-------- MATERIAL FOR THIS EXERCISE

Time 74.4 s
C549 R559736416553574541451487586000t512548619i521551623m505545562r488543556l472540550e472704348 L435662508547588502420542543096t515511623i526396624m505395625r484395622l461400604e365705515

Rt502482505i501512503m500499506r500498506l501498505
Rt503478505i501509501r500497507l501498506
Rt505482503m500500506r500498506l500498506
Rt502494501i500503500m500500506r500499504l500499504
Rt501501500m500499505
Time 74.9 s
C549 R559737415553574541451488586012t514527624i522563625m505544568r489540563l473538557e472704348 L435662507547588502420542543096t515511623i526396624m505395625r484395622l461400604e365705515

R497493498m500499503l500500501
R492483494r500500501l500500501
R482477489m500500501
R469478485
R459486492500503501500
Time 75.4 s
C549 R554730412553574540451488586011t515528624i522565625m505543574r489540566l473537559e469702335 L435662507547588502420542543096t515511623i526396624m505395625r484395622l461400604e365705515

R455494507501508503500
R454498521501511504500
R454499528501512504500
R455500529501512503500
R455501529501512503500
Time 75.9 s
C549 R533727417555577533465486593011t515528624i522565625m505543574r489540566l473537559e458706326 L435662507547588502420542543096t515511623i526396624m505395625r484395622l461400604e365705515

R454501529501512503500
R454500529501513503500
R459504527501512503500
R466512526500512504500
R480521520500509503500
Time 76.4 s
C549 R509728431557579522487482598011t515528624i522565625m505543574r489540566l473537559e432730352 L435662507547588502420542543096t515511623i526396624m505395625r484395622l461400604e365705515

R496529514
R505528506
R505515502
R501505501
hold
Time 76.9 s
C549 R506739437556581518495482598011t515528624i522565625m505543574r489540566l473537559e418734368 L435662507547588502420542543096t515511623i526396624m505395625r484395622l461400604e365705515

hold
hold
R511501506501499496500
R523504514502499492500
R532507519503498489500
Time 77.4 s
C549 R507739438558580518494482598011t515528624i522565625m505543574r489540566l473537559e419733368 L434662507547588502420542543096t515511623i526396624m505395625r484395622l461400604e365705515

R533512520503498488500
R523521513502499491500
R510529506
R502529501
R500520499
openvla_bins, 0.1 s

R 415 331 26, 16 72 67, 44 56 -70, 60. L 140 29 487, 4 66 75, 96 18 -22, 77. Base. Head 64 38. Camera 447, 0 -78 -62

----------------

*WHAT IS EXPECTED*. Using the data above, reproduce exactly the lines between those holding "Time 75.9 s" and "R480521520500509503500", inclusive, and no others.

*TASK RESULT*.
Time 75.9 s
C549 R533727417555577533465486593011t515528624i522565625m505543574r489540566l473537559e458706326 L435662507547588502420542543096t515511623i526396624m505395625r484395622l461400604e365705515

R454501529501512503500
R454500529501513503500
R459504527501512503500
R466512526500512504500
R480521520500509503500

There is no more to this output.